Profiling with Nsight Systems

# Profile with 4 GPUs on 128-100k dataset
./scripts/crun_recovar_workload_della.sh profile-4gpu

# Use a specific Nsight Systems version (controls .nsys-rep format)
NSYS_BIN=/opt/nvidia/nsight-systems/2025.3.2/target-linux-x64/nsys \
    ./scripts/crun_recovar_workload_della.sh profile-4gpu

Profile reports (.nsys-rep files) are written to the working directory and can be opened with Nsight Systems on your local machine.

Skipping env install for repeated runs

After the first run installs the pixi environment and RECOVAR, you can skip these steps to speed up subsequent runs:

SKIP_PIXI_ENV_INSTALL=1 SKIP_RECOVAR_INSTALL=1 \
    ./scripts/crun_recovar_workload_della.sh test-1gpu

File reference

File Description
Dockerfile Docker image definition (CUDA 12.6 + pixi + Nsight Systems)
recovar.def Apptainer/Singularity definition (equivalent to Dockerfile)
scripts/build_container.sh Build the Docker image with host user matching
scripts/build_recovar_sif.sh Convert Docker image to Apptainer .sif
scripts/crun_recovar_workload_della.sh HPC workload submission (Slurm + container)
.dockerignore Excludes large files from Docker build context

Troubleshooting

"Container image not found" : Run bash scripts/build_container.sh to build the Docker image.
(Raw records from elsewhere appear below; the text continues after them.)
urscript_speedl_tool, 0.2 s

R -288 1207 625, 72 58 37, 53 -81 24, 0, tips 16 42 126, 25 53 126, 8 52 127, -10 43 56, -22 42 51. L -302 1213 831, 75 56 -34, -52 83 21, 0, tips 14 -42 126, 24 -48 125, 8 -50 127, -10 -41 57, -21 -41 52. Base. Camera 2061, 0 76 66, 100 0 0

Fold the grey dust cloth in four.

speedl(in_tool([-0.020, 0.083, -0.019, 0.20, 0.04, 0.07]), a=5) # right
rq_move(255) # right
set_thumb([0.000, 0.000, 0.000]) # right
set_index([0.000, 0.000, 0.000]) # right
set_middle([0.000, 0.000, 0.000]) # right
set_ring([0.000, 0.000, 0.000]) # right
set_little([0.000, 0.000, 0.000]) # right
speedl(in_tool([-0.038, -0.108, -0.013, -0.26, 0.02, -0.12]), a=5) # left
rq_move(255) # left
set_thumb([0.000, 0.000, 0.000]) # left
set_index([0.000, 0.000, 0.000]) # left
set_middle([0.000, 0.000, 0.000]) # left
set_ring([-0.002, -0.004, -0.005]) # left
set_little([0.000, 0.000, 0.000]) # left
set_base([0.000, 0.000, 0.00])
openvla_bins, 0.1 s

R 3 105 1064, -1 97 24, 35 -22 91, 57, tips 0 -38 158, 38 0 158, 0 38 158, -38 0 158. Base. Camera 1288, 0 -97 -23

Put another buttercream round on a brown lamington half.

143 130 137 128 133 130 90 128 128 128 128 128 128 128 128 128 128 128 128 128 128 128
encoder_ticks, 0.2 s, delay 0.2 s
"compute nodes cannot pull from Docker" : Build a .sif first: bash scripts/build_recovar_sif.sh. Then set CONTAINER_IMAGE=/path/to/recovar.sif.

Permission errors on bind-mounted files : The Docker image embeds your user ID at build time. Rebuild with bash scripts/build_container.sh if your user ID changed. For Apptainer, this is handled automatically (Apptainer runs as the calling user).

Home directory quota exceeded : Set RECOVAR_WORK_BASE to a scratch filesystem. The workload script is auto-detected from your writable scratch directory (e.g., /scratch/gpfs/<group>/<user>/recovar_profiling).

pixi not found inside the container : The workload script will auto-install pixi to scratch if it's missing from the image. Ensure the container has curl or wget.

CUDA/GPU not detected : Verify the NVIDIA Container Toolkit is installed: docker run --rm --gpus all nvidia/cuda:12.6.0-base-ubuntu22.04 nvidia-smi. For Apptainer, use the --nv flag (handled automatically by the workload script).